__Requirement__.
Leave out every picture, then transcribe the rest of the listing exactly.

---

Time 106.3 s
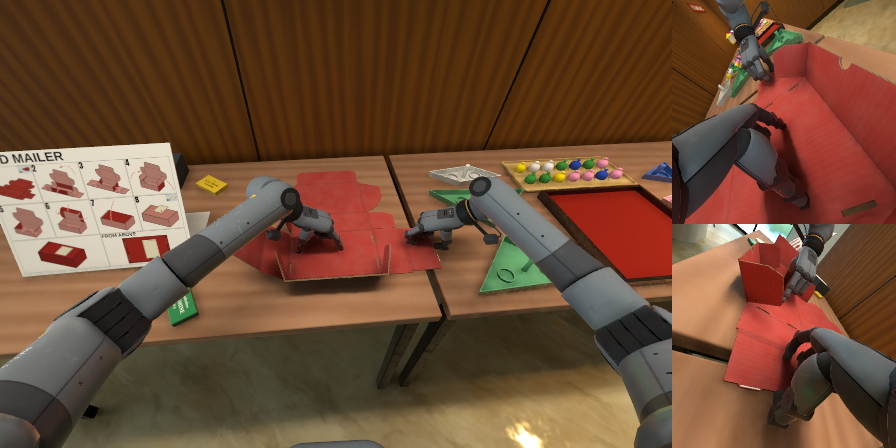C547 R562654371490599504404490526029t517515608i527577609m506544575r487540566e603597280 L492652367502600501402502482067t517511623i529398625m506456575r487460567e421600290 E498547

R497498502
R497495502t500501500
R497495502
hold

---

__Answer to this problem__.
Time 106.3 s
C547 R562654371490599504404490526029t517515608i527577609m506544575r487540566e603597280 L492652367502600501402502482067t517511623i529398625m506456575r487460567e421600290 E498547

R497498502
R497495502t500501500
R497495502
hold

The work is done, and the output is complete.